Avec son robot suiveur, Effidence réduit la pénibilité au travail

Demain, les robots pourraient bien contribuer à l’égalité homme-femme dans les sites de production et les entrepôts. C’est du moins ce qu’augure Effibot, le robot suiveur d’Effidence qui, comme son nom l’indique, est conçu pour cheminer derrière l’opérateur afin de l’assister dans le port de charges lourdes. Monté sur quatre roues, l’engin embarque un plateau personnalisable sur lequel l’opérateur dépose les pièces, colis et autres contenants durant sa collecte. De quoi limiter la pénibilité des tâches mais aussi gagner en productivité. « Une fois le plateau plein, il suffit à l’opérateur d’appuyer sur un bouton pour que le robot se dirige de manière autonome vers la zone d’expédition, le magasin ou tout autre point préalablement mémorisé », indique Eric Ploujoux, responsable commercial d’Effidence, une PME d’une dizaine de personnes dont 9 docteurs et ingénieurs en robotique, électronique et automatismes. En 2015 son chiffre d’affaires s’est élevé à 500.000 euros contre 450.000 pour 2014.
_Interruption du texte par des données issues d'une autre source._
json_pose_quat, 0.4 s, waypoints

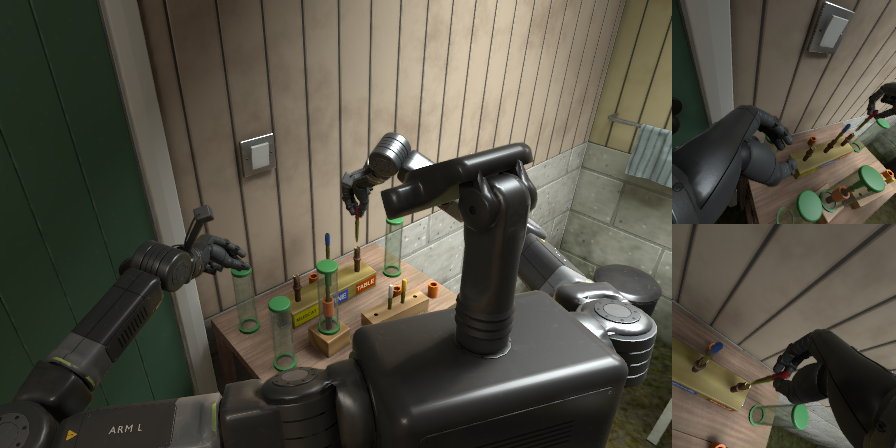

Avec ce robot suiveur, l’entreprise française cofondée par Cédric Teissier, l’actuel président, capitalise sur ses 7 années de recherches consacrées au développement de solutions robotiques vendues à des industriels et organismes d’Etat. Effidence a ainsi réalisé une trentaine d’engins assemblés en France. Dont un robot rondier dédié à des entreprises de sécurité. La PME a également à son actif un robot suiveur « Baudet-Rob » pour soulager les militaires du port de leur barda durant les manœuvres. Financé par la Direction générale de l’armement (DGA), cet engin fait actuellement l’objet d’un deuxième programme de développement.

Compte tenu de ce savoir faire, il n’a fallu qu’un peu plus d’un an de travail à Effidence pour aboutir à sa solution robotique d’assistance à la manutention dédiée aux applications civiles. « Notre robot intéresse différents secteurs comme l’intralogistique, l’industrie, l’agriculture et le BTP notamment », indique Eric Ploujoux qui prévoit pour 2016 un décollage de l’activité commerciale.

Au plan technique, Effibot se déplace à une vitesse qui peut aller jusqu’à 7 km/h. Grâce à sa structure légère en aluminium et à ses batteries lithium-fer-phosphate rechargeables en deux heures et demi, Effibot peut travailler de manière continue durant 8 heures. Surtout, il est conçu pour suivre automatiquement l’opérateur grâce à son laser à balayage couplé au système de navigation développé par Effidence. Pour se déplacer de manière autonome, le robot embarque un plan de la structure du bâtiment et apprécie en temps réel son environnement pour s’orienter. Si une personne se place devant lui ou s’il fait face à un obstacle il saura l’éviter en se décalant. Au pire, il s’arrêtera.

Le robot a déjà été testé par des clients qui recevront la version industrielle dès le mois d’avril. « Maintenant qu’Effibot est industrialisé, nous allons débuter nos livraisons par une première série de 5 appareils destinés à des entreprises travaillant sur les secteurs de la logistique, de l’agriculture, de la viticulture et du maraîchage », annonce Eric Ploujoux qui commercialise ses robots à un prix allant de 15.000 euros pour l’unité de base à 20.000 pour un robot engin capable de porter 300 kilos.